A dramatic pause. Mikey swept the curtain aside so he could take in Marcel's face.

"With just a single thumb, Walkman strikes him. Once. Like this." The stub of an arm corkscrewed up from the sheets. "Right up under the rib cage. LT went down, was sucking dirt for ten minutes. Shit hisself, even. Paramedics and all."

The SRB's tailored vagueness and Lefferts's defensiveness on the phone were all the clearer now, though Tim doubted that Walker had broken out of prison now to go after a shithead lieutenant. Tim considered the conviction that had landed Walker in TI-stockpiling frag grenades after being fired from a job. Maybe he'd been looking for a cause, and finally, in the prison chow hall, he'd found one. But what?

When Tim refocused, Mikey had again drawn his privacy curtain and Bear had just put another question to Marcel.

"What did we do?" Marcel repeated. "What didn't we do? We were an Advance Force Recon Team. When I was with Walkman, we spent a lot of time in the Anbar province and Sadr City, working in support of infantry operations. A lot of scouting, mountainous navigation, sure.
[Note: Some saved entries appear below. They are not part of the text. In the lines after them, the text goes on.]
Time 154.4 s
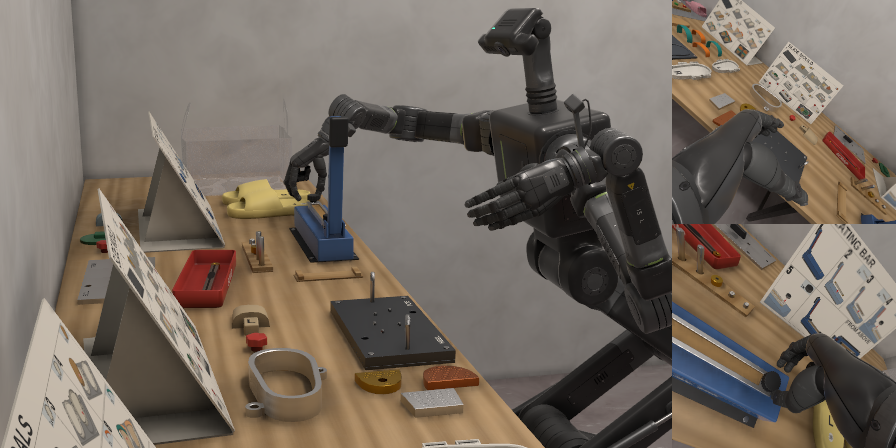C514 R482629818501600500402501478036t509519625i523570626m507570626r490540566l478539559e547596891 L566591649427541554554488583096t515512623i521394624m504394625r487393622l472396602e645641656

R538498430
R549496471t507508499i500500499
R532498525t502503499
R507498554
But more night ops." His eyes took on a soulless gleam that Tim recognized immediately as the detachment required for routinized killing, so ingrained it emerged even in recollection. Marcel's voice had gone cold and humorless, and it was clear he wasn't going to stop talking anytime soon. "We broke off into hunter-killer teams. Sometimes we'd parachute in under cover of night to clear a landing zone. Pick off unfriendlies, secure the area for helicopters to unload the main body in the A.M. Sometimes it was urban settings-reconning enemy positions, sniping targets of opportunity. That was a different game. We'd take fixed positions at elevated sites so the rags couldn't determine the base of fire. We could knock 'em down from eighteen hundred yards. Symbolic shots, too, oh, yeah."
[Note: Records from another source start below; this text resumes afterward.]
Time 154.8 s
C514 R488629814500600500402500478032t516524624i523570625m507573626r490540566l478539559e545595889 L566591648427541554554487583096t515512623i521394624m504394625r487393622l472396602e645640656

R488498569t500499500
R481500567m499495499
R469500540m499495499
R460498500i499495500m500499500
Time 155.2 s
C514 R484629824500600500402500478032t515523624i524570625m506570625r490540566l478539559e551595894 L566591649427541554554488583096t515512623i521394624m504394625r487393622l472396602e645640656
Tim, a former sniper with the Rangers who'd neutralized targets on three continents, was intimately familiar with the expression, but Bear asked, "Symbolic shots?"
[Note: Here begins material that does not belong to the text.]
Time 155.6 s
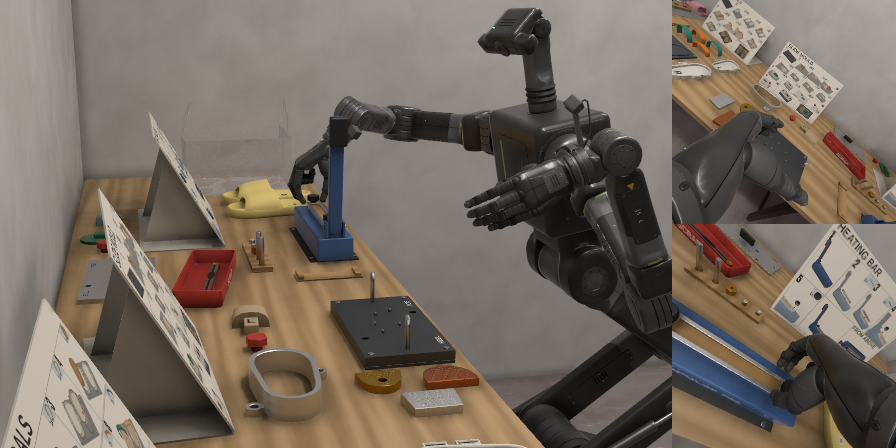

"Through the spine." Marcel's truncated arm stabbed the air. He wore an unrecognizable smile. "Leave the target alive but in a location where rescue ain't gonna happen. Let his cries work on the opposition for an hour or two. Sometimes we'd go for a more immediate effect, like if we spotted an enemy mortar position. We'd snipe the Head Freds in command simultaneously. Three headshots, three towelheads hit the sand, one echo rolls back from the foothills. Get the cronies scared, get 'em running. Flush 'em onto open ground. Then Walkman would take target practice. No tremor in that trigger finger, I can tell you that." His onyx eyes met Tim's. "You wouldn't believe how good Walkman was unless you saw it. You just wouldn't believe it."